Re: Interaction between host-side mprotect() and KVM MMU

Sean Christopherson <sean.j.christopherson@xxxxxxxxx> · Thu, 23 May 2019 07:53:12 -0700

On Thu, May 23, 2019 at 11:27:03AM +0200, Martin Lucina wrote:
> On Tuesday, 21.05.2019 at 07:02, Sean Christopherson wrote:
> > > Questions:
> > > 
> > > a. Is this the intended behaviour, and can it be relied on? Note that
> > > KVM/aarch64 behaves the same for me.
> > > 
> > > b. Why does case (1) fail but case (2) succeed? I spent a day reading
> > > through the KVM MMU code, but failed to understand how this is implemented.
> > 
> > Case (1) fails because KVM explicitly grabs WRITE permissions when
> > retrieving the HPA.  See __gfn_to_pfn_memslot() and hva_to_pfn().
> > Note, KVM also allows userspace to set a guest memslot as RO
> > independent of mprotect().
> 
> Thanks for the pointers. I'm aware of the ability to set a memslot as RO,
> but currently we use a single memslot + mprotect() as it suits our loader
> architecture better (see below).
> 
> > Case (2) doesn't fault because KVM doesn't support execute protection,
> > i.e. all pages are executable in the guest (at least on x86).  My guess
> > is that execute protection isn't supported because there isn't a strong
> > use case for traditional virtualization and so no one has gone through
> > the effort to add NX support.  E.g. the vast majority of system memory
> > can be dynamically allocated (for userspace code), which practically
> > speaking leaves only the guest kernel's data sections, and marking those
> > NX requires at a minimum:
> > 
> >   - knowing exactly what kernel will be loaded
> >   - no ASLR in the physical domain
> >   - no transient execution, e.g. in vBIOS or trampoline code
> 
> In the Solo5 case we're using hardware virtualization in a non-traditional
> sense, as an isolation layer for a static guest (i.e. no changes to
> physical memory layout or page protections after "boot").

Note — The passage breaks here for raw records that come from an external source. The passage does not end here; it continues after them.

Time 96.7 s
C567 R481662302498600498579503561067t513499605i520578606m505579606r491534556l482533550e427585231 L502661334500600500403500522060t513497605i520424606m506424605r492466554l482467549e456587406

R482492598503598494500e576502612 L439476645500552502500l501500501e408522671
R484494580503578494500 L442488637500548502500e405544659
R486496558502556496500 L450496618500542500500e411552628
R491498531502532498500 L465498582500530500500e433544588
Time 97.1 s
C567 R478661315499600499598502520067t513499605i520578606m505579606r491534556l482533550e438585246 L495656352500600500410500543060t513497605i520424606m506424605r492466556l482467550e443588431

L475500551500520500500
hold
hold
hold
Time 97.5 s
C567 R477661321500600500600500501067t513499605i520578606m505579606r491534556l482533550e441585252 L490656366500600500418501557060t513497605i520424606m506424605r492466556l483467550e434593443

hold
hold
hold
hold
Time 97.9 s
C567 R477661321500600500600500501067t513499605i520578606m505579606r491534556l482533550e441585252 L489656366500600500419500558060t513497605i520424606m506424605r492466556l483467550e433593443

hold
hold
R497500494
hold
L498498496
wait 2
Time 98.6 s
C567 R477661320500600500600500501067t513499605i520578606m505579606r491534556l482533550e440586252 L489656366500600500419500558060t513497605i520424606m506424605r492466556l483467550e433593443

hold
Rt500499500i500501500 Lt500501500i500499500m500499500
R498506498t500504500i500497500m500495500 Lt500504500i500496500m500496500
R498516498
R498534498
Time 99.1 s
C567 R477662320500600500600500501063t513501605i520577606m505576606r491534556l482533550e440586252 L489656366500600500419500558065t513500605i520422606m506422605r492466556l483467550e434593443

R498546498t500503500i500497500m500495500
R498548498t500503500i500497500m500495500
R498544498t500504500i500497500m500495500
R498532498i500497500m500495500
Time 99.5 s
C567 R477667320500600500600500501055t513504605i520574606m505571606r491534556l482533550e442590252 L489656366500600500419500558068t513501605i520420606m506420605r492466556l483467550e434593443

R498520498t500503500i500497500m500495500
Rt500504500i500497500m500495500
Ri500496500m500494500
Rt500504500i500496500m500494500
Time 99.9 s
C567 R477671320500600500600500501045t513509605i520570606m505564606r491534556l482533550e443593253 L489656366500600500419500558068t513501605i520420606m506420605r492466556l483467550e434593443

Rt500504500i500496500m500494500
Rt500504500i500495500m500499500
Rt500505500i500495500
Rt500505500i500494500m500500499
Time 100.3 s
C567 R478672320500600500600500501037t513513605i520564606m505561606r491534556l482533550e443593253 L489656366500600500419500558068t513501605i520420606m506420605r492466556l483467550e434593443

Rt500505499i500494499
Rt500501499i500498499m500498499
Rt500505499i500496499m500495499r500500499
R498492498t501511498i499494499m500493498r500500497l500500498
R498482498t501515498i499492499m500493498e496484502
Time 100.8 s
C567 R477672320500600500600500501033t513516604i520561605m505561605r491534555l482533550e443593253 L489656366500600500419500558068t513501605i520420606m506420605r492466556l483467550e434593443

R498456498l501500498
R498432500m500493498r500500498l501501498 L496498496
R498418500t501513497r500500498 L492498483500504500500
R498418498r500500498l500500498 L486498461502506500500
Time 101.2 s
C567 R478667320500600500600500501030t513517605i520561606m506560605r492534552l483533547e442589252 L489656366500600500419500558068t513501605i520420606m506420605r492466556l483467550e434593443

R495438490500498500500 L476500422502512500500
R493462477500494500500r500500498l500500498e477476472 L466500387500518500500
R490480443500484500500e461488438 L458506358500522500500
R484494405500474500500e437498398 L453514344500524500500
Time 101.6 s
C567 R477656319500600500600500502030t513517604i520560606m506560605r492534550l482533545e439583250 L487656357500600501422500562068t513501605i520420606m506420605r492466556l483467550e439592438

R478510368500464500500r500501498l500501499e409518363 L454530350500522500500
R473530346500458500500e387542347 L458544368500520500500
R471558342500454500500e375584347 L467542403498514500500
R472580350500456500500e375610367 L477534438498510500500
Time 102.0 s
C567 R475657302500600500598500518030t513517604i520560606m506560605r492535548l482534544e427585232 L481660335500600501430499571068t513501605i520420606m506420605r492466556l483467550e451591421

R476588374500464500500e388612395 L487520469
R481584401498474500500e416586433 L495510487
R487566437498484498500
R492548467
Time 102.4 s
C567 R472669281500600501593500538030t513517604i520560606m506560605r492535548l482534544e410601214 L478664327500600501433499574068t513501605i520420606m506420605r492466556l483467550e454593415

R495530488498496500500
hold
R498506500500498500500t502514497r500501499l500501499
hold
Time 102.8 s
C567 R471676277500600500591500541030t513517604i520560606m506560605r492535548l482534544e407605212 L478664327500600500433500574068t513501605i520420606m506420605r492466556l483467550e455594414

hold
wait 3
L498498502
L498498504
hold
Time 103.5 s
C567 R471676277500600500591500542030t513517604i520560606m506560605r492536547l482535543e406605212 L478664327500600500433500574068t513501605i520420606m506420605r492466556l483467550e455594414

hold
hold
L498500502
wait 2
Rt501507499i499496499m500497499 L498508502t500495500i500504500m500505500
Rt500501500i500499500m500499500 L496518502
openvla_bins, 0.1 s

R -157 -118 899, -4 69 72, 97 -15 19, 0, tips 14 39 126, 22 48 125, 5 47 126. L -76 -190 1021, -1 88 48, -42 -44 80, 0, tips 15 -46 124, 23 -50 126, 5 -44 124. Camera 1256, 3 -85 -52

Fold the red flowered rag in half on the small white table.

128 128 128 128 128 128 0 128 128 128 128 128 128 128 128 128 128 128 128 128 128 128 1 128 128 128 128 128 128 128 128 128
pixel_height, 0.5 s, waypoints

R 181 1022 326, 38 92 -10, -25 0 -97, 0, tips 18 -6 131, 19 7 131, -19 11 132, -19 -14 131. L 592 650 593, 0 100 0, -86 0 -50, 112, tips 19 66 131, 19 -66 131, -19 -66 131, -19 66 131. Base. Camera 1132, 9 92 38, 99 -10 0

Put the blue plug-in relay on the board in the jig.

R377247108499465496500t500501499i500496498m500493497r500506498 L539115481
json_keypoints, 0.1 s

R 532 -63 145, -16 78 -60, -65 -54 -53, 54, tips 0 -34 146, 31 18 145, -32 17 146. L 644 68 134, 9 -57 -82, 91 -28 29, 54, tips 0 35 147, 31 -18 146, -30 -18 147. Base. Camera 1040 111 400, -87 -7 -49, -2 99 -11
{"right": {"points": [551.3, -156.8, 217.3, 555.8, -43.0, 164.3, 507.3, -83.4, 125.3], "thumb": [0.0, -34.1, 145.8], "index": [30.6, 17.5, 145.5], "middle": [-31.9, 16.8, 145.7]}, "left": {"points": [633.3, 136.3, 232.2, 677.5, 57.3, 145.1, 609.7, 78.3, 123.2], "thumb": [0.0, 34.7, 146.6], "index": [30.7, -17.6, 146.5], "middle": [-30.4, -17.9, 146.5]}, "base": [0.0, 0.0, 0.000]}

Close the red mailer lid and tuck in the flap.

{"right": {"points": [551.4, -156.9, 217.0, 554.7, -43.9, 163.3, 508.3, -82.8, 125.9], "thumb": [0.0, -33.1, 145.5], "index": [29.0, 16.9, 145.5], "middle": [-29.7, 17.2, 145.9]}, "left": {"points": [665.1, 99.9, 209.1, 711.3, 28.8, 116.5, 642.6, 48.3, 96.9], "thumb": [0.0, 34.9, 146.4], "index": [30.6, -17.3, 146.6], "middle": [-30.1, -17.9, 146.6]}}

The guest is
> considered untrusted and all [*] the setup is performed by the loader/VMM
> ("tender" in our terminology), which has all the knowledge of what gets
> loaded into the VM available up front. So your points above are not an
> issue.

I assumed as much, I was simply pointing out why KVM historically has not
supported NX.

> [*] well, almost all, the guest sets up its own IDT in order to report
> exceptions and abort
> 
> > 
> > > c. In order to enforce W^X both ways I'd like to have case (2) also fail
> > > with EFAULT, is this possible?
> > 
> > Not without modifying KVM and the kernel (if you want to do it through
> > mprotect()).
> 
> Hooking up the full EPT protection bits available to KVM via mprotect()
> would be the best solution for us, and could also give us the ability to
> have execute-only pages on x86, which is a nice defence against ROP attacks
> in the guest. However, I can see now that this is not a trivial
> undertaking, especially across the various MMU models (tdp, softmmu) and
> architectures dealt with by the core KVM code.
> 
> N.B. We also have tender implementations for bhyve and OpenBSD vmm, and at
> least in the OpenBSD case some community contributors are looking into
> developing an "ept_mprotect" for precisely this use-case, though their vmm
> code is much simpler (and does less) compared to KVM.
> 
> I take it there's no other way to mark a range of pages as NX by the guest
> from the host side, so if we want this without modifying KVM and the
> kernel, the only way to get it would be to set up "real" page tables inside
> the guest ...?

Correct, KVM does currently support marking pages NX from the host.  But
note that when EPT is enabled, KVM does not intercept writes to CR3, i.e.
the guest can configure and load its own page page tables to bypass the
restrictions of the tender, which may or may not be an issue.

On the other hand, modifying KVM to support NX via mprotect() in a limited
capacity might be a relatively low effort option, e.g. support it as a
per-module opt-in feature only when using TDP (EPT or NPT).